NADPH oxidase activity was determined based on the rate of NADPH consumption monitored at 340 nm at 37 °C. The assay was performed on a solution containing 50 mM phosphate buffer, pH 7.0, 1 mM EDTA, 150 mM sucrose and tissue homogenate (2–10 μg of protein). The enzymatic reaction was initiated by adding 0.1 mM NADPH. NADPH activity was calculated as μmoles of NADPH oxidized/mg protein/min. Only a slight oxidation of NADPH could be detected in the presence of 100 μM apocynin, an inhibitor of NADPH oxidase (2.35 μmoles NADPH oxidized/mg protein/min) [46].

Uric acid levels in the lung tissue were assessed using the uric acid assay kit from BioAssay Systems (Hayward, CA) as described by the manufacturer. Approximately 5 µl of supernatant were reacted with 200 µl of assay solution for 30 min at room temperature. Absorbance was read at 590 nm. A uric acid standard was prepared, and concentrations were calculated based on this standard [47].

Statistical analyses

All data were expressed as means ± SEM. The Shapiro-Wilk test was used to assess normality of data and results were compared statistically by a one-way ANOVA on ranks and Dunn´s test, or a Mann-Whitney test, as appropriate. In addition, to assess the association of the antenatal treatment with the neonatal effects, all neonatal variables were correlated with nocturnal maternal levels of melatonin, and analyzed by a Pearson test. Significant differences were accepted when P ≤ 0.05 (Prism 5.0; GraphPad Software).

Results

Maternal and neonatal melatonin in plasma

Melatonin plasma levels during the morning were similar between CN and MM groups in pregnant ewes. However, melatonin levels in ewes from the MM group were markedly increased at night-time, relative to CN group (Fig. 1A). Furthermore, melatonin levels of neonates did not change either between day and night, or along postnatal life. Therefore, we plotted the melatonin levels in one graph (Fig. 1B).

Fig. 1

Melatonin plasma levels in maternal and neonatal sheep. Melatonin treatment was given to the pregnant ewes in the last third of gestation. (A) Maternal samples were obtained at term gestation and (B) neonatal samples were obtained and averaged at 3, 7 and 12 days old. Values are means ± SEM, determined in blood samples taken at 10:00 and 22:00. Groups are control (CN, open circles, n = 6) and antenatal melatonin treated (MM, grey squares, n = 6). Significant differences (P ≤ 0.05): * vs. CN.
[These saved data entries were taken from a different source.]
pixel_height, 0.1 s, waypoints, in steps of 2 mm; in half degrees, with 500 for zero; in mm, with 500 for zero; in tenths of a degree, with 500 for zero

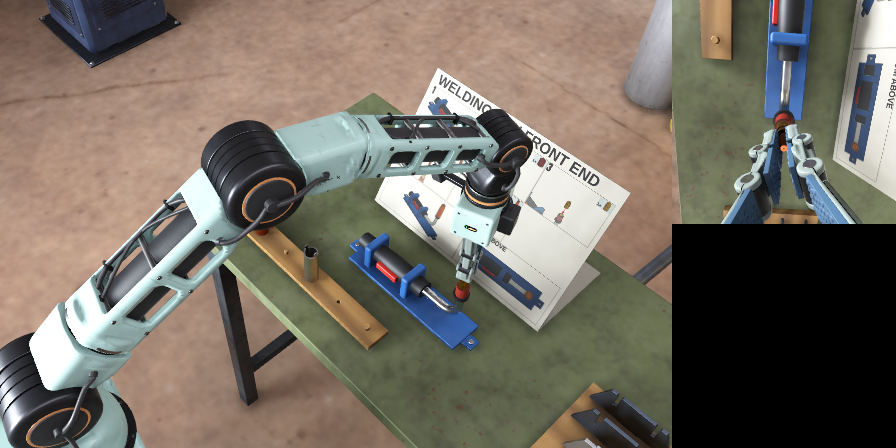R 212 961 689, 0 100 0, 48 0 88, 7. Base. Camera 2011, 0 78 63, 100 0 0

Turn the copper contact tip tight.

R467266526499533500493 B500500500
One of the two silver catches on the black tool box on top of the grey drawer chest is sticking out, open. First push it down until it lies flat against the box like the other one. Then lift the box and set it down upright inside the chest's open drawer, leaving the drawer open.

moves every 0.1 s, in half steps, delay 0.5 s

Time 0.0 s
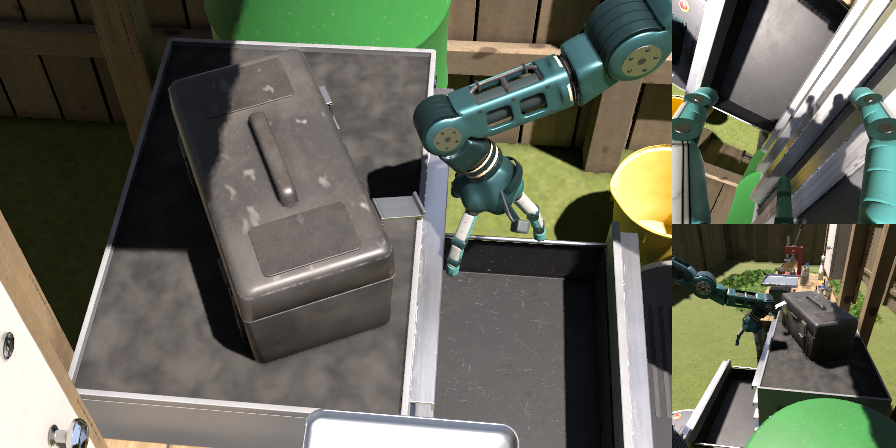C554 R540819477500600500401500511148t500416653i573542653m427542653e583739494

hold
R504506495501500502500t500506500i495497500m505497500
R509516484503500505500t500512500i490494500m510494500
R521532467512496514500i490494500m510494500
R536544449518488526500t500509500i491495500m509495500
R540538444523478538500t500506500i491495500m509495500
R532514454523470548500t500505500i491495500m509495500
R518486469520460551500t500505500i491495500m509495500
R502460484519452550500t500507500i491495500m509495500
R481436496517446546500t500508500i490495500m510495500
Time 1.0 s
Neonatal birth weight and growth

Birth weight was significantly decreased in the melatonin treated group compared to CN (CN: 4.90 ± 0.44 vs MM: 3.45 ± 0.36 kg). Both groups of neonates increased their weight during postnatal life, while this difference was maintained (Fig. 2A).

Fig. 2

Postnatal biometry in neonatal sheep. Daily measurements for weight (A) and biparietal diameter (DBP, B) during neonatal period. Values are means ± SEM. Groups are control (CN, open circles, n = 6) and antenatal melatonin treated (MM, grey squares, n = 6) lambs. Significant differences (P ≤ 0.05): * vs. CN at equivalent days.
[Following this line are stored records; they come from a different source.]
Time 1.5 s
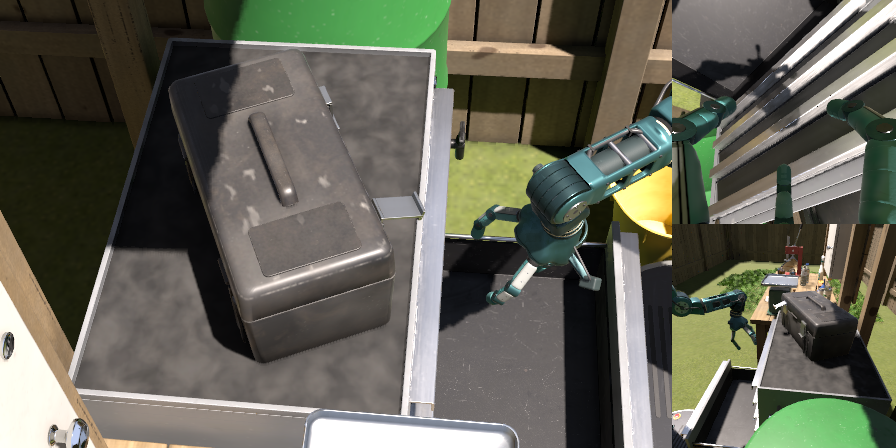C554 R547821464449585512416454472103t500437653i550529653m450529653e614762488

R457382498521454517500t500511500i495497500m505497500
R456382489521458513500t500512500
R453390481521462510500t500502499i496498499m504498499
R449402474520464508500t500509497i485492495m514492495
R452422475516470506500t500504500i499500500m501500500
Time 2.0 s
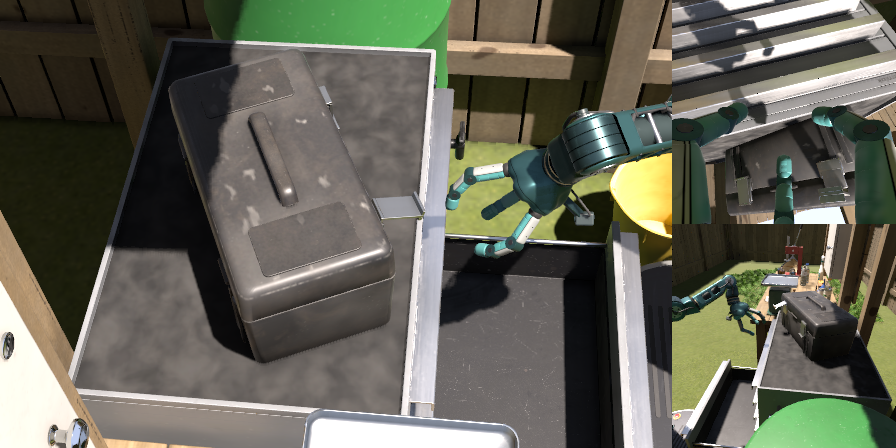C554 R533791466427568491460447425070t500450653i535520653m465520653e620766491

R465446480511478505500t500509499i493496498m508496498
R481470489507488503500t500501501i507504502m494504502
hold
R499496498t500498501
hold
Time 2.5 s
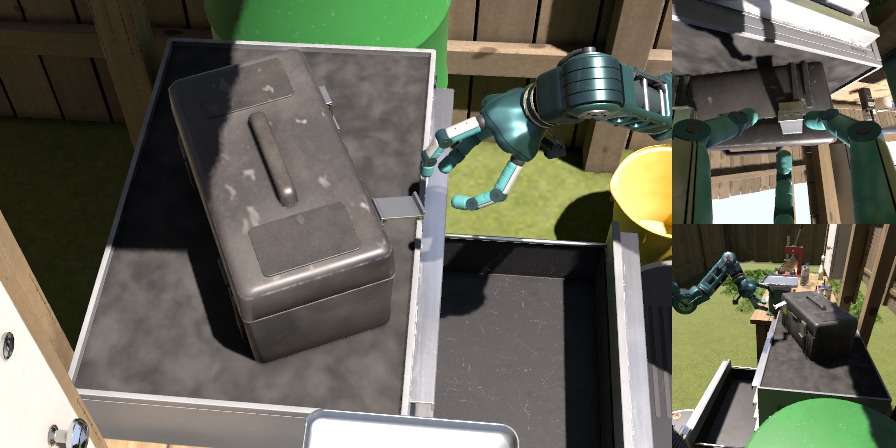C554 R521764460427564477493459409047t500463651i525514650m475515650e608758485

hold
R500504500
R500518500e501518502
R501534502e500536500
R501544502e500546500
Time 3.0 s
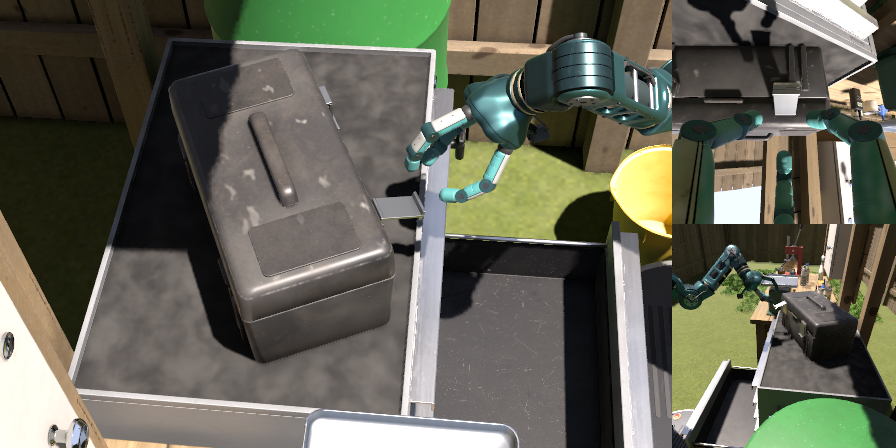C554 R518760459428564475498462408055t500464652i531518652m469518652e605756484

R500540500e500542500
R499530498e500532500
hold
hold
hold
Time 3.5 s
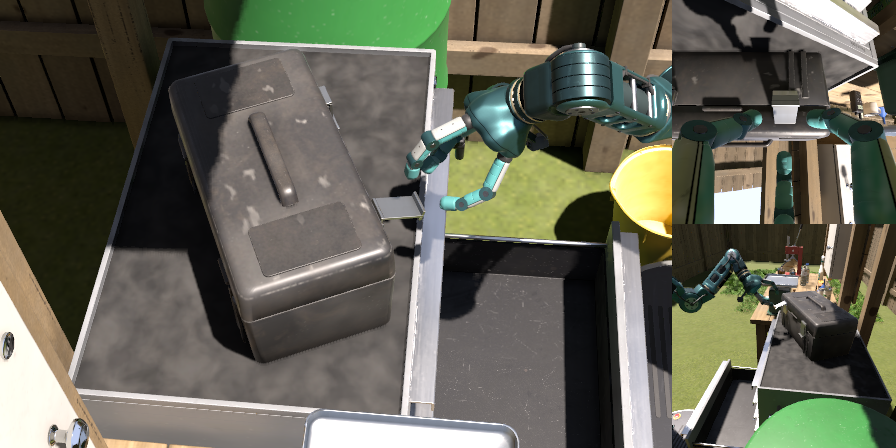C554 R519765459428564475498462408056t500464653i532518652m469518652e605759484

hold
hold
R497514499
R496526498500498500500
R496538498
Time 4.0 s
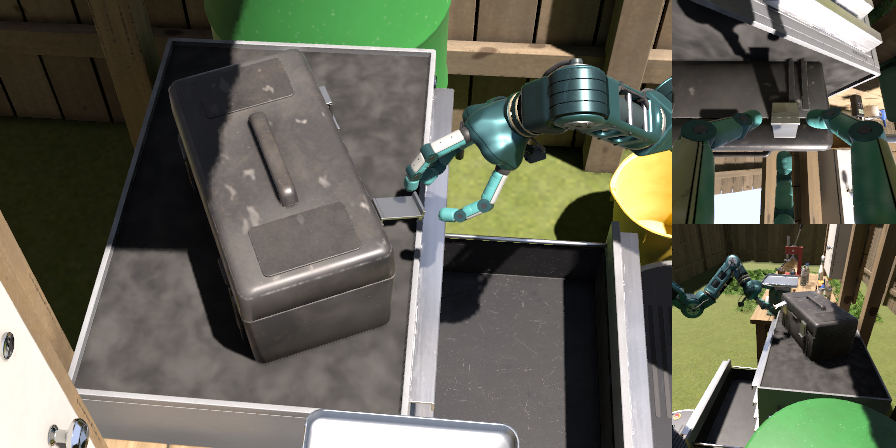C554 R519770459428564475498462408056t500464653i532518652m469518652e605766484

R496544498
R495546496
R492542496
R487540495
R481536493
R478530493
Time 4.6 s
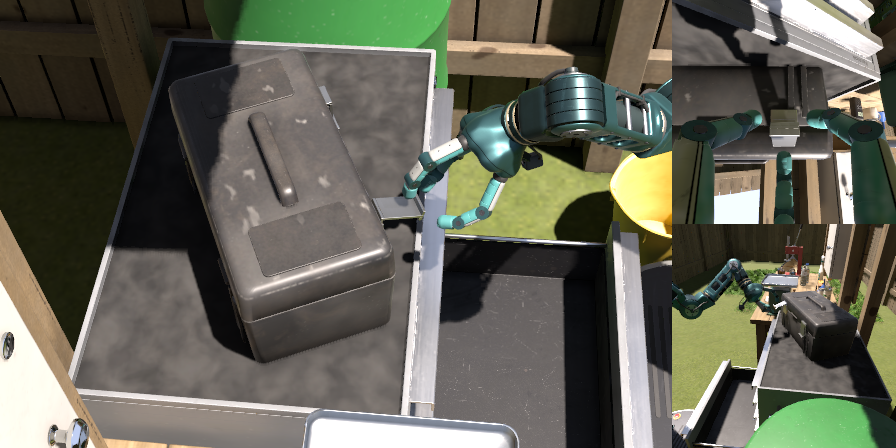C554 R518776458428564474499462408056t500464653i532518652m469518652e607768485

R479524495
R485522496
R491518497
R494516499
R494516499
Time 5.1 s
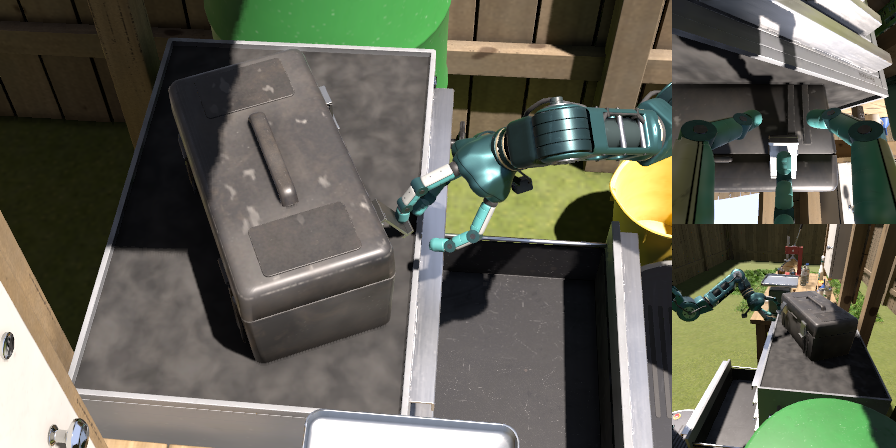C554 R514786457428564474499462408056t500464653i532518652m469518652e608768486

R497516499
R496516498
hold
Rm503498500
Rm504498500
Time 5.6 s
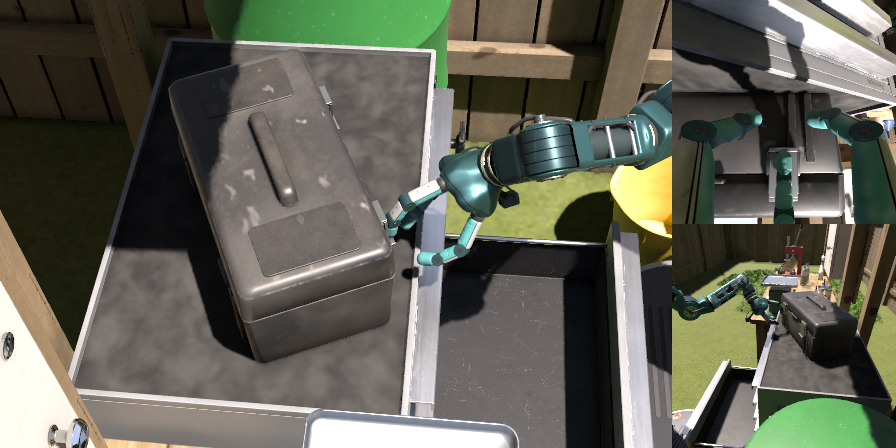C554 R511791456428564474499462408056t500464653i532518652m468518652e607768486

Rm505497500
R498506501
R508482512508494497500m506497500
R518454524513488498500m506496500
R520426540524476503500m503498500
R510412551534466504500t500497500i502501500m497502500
Furthermore, birth biparietal diameter was decreased in MM realtive to CN. However, the intrauterine treated animals caught-up the BPD growth at one week old, compared to CN animals (Fig. 2B).

Neonatal biometry and cardiopulmonary variables

Mean pulmonary arterial pressure (PAP), cardiac output (CO) and pulmonary artery vascular resistance (PVR) were similar between groups at 3, 7 and 12 days old. In addition, both groups of animals tended to decreased these variables with time, with a significant fall in PAP and CO at 12 days old (Table 1).

Table 1

Cardiopulmonary variables in neonatal sheep. Values are means ± SEM, for pulmonary arterial pressure (PAP), cardiac output (CO) and pulmonary vascular resistance (PVR) recorded in 3, 7 and 12 days old lambs. Groups are control (CN, n = 6) and antenatal melatonin treated (MM, n = 6). Significant differences (P ≤ 0.05): † vs. Day 3.

	Day 3		Day 7		Day 12
	CN	MM	CN	MM	CN	MM
mPAP (mmHg)	36.1 ± 2.7	31.6 ± 2.3	31.2 ± 3.6	30.2 ± 2.0	26.4 ± 1.7†	24.3 ± 2.6†
CO (ml min−1 Kg−1)	383 ± 39	407 ± 26	377 ± 32	362 ± 20	314 ± 19†	317 ± 15†
PVR (mmHg ml−1 min−1 Kg−1)	0.083 ± 0.009	0.095 ± 0.009	0.084 ± 0.006	0.081 ± 0.008	0.082 ± 0.008	0.072 ± 0.007

Neonatal antioxidant capacity of plasma

FRAP (Fe2+) levels showed a significant increase in the treated group (MM) relative to the control group, both during day and night-time, along the postnatal period (Fig. 3). The association between neonatal FRAP and nocturnal melatonin levels in the pregnant ewes did not show any significant correlation (data not shown).

Fig. 3

Ferric Reducing Ability of Plasma (FRAP) in neonatal sheep. Neonatal blood samples for FRAP determination were obtained at 10:00 (A) and 22:00 (B) during days 3, 7 and 12 days of age. Values are means ± SEM. Groups are control (CN, open circles, n = 6) and antenatal melatonin treated (MM, grey squares, n = 6) lambs. Significant differences (P ≤ 0.05): * vs. CN at equivalent days.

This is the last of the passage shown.